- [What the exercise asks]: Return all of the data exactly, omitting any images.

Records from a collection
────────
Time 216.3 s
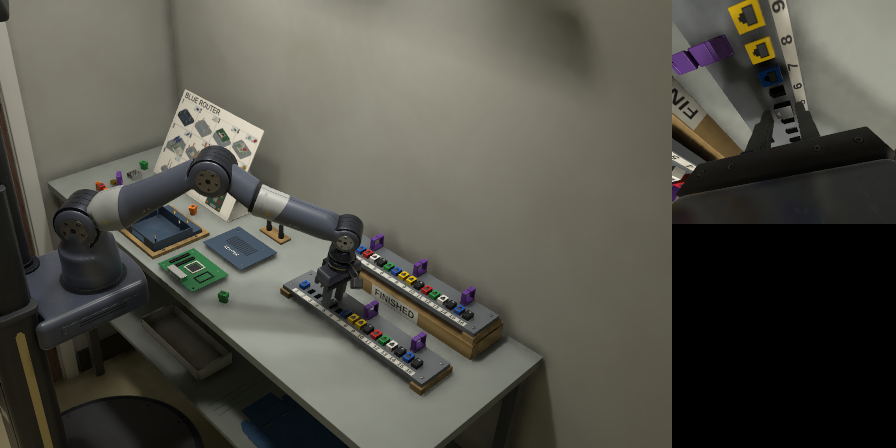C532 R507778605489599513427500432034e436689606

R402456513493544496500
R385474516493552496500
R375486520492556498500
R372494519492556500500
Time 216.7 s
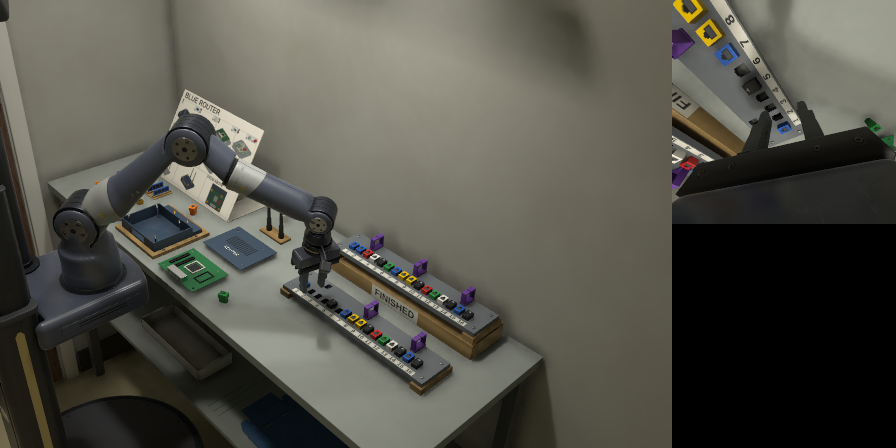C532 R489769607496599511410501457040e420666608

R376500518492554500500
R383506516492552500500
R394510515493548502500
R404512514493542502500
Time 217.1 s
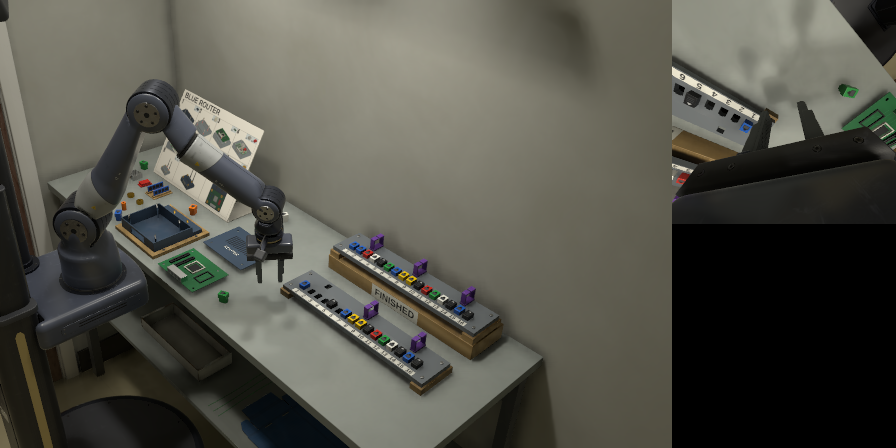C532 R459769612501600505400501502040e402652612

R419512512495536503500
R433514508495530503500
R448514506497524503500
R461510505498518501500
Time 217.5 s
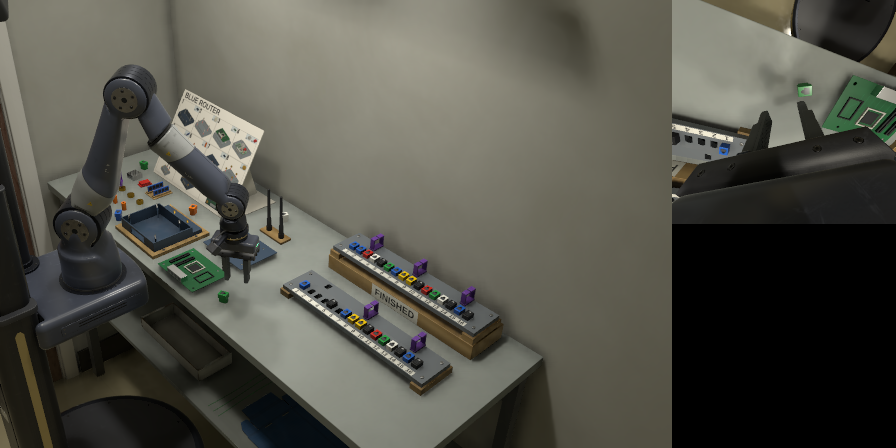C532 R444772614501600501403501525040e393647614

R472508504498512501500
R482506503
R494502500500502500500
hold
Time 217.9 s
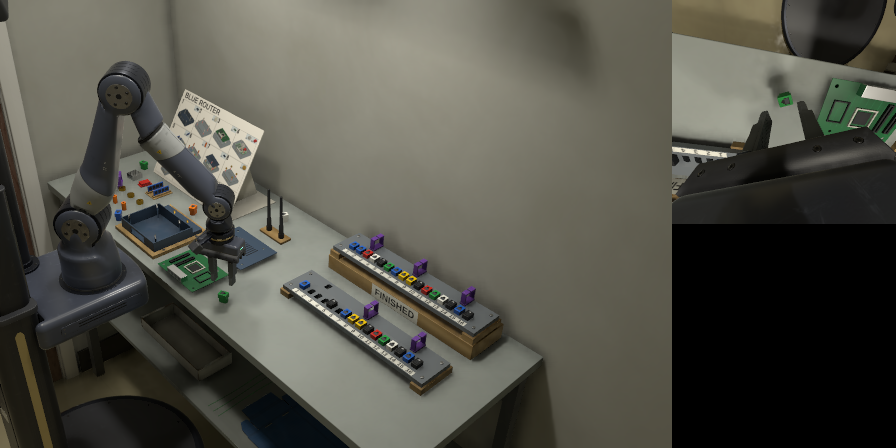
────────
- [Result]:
Time 216.3 s
C532 R507778605489599513427500432034e436689606

R402456513493544496500
R385474516493552496500
R375486520492556498500
R372494519492556500500
Time 216.7 s
C532 R489769607496599511410501457040e420666608

R376500518492554500500
R383506516492552500500
R394510515493548502500
R404512514493542502500
Time 217.1 s
C532 R459769612501600505400501502040e402652612

R419512512495536503500
R433514508495530503500
R448514506497524503500
R461510505498518501500
Time 217.5 s
C532 R444772614501600501403501525040e393647614

R472508504498512501500
R482506503
R494502500500502500500
hold
Time 217.9 s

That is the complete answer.